Le Généraliste. 40 ans après la loi Veil, le droit à l’IVG est-il menacé ?
Gilles Lazimi. Le droit à l’IVG ne me semble pas menacé aujourd’hui en France tel qu’il est inscrit dans la loi. En revanche, on continue de culpabiliser les femmes alors qu’une femme sur trois aura une IVG dans sa vie. La réalité montre également que certaines femmes retardent leur choix pour diverses raisons ce qui réduit leur possibilité d’intervention et précisément de choisir l’IVG médicamenteuse. Persiste aussi un discours des professionnels de santé sur les conséquences psychiques catastrophiques auxquelles elles devront faire face. Enfin, la fermeture de 130 centres d’IVG publiques et privées au cours des dix dernières années a contribué à restreindre l’accès des femmes à l’IVG.
Y a-t-il, selon vous, des mesures politiques et économiques à envisager pour améliorer l’accès à l’IVG ?
G.L. De nombreux progrès restent à faire. Il faut par exemple commencer à mieux former les médecins et les internes en médecine générale. Cela passe notamment par le fait de mieux accueillir ces femmes et de les déculpabiliser sans leur dire que ce sera un événement traumatique. Si on veut faciliter la prise en charge des IVG, on pourrait par exemple penser à prendre en charge les examens qui précèdent l’IVG comme les prises de sang, l’échographie… Pour les patientes qui n’ont pas de mutuelles ou qui sont sur la mutuelle de leurs parents cela peut leur poser problème. On pourrait aussi modifier l’obligation légale des sept jours de délai de réflexion. Car c’est en effet la seule pathologie pour laquelle cette mention existe. Enfin revaloriser cet acte et alléger la paperasserie administrative – le médecin doit par exemple se rendre lui-même à la pharmacie pour aller chercher les médicaments – sont autant de possibilités d’aménagements visant à améliorer l’accès à l’IVG.
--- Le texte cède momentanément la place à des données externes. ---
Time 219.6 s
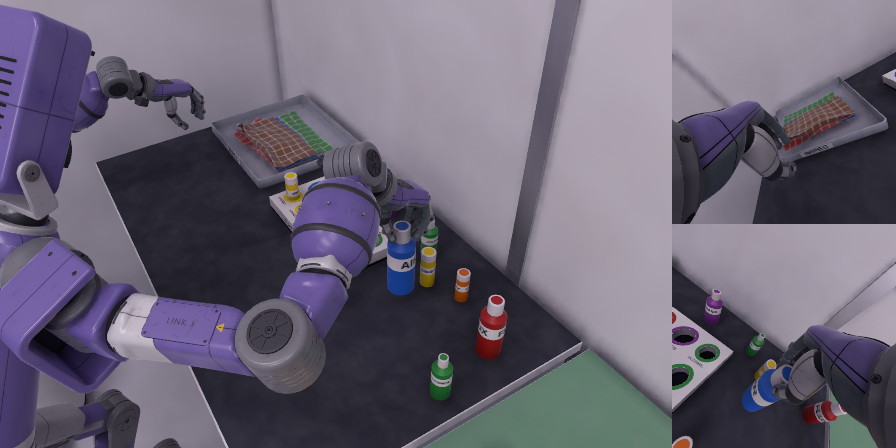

Le Généraliste. Quelle est la place aujourd’hui du médecin généraliste face à l’IVG ? Et dans le futur ?
G.L. On constate depuis plusieurs années une progression des IVG médicamenteuse. Elles représentent aujourd’hui dans l’Hexagone la moitié des IVG. Et parmi ces 50%, un quart sont réalisées en ville. Je pense que même si l’allongement des délais d’attente dans les services d’orthogénie a joué sur le report des IVG médicamenteuses en ville, la place du généraliste est de toute évidence primordiale. Le cabinet du généraliste est le premier lieu où la femme va pouvoir demander des informations sur l’IVG. Il est pour cela essentiel que le médecin soit bien formé et qu’il soit en contact avec un réseau. Il existe par exemple REVHO qui est un réseau de santé ville-hôpital créé en 2004 qui permet aux femmes d’avoir recours à une IVG médicamenteuse avec leur médecin de ville. Citons aussi jaidesadresses.org, qui est une mine d’informations sur les professionnels de santé et les lieux où l’on peut pratiquer une IVG médicamenteuse.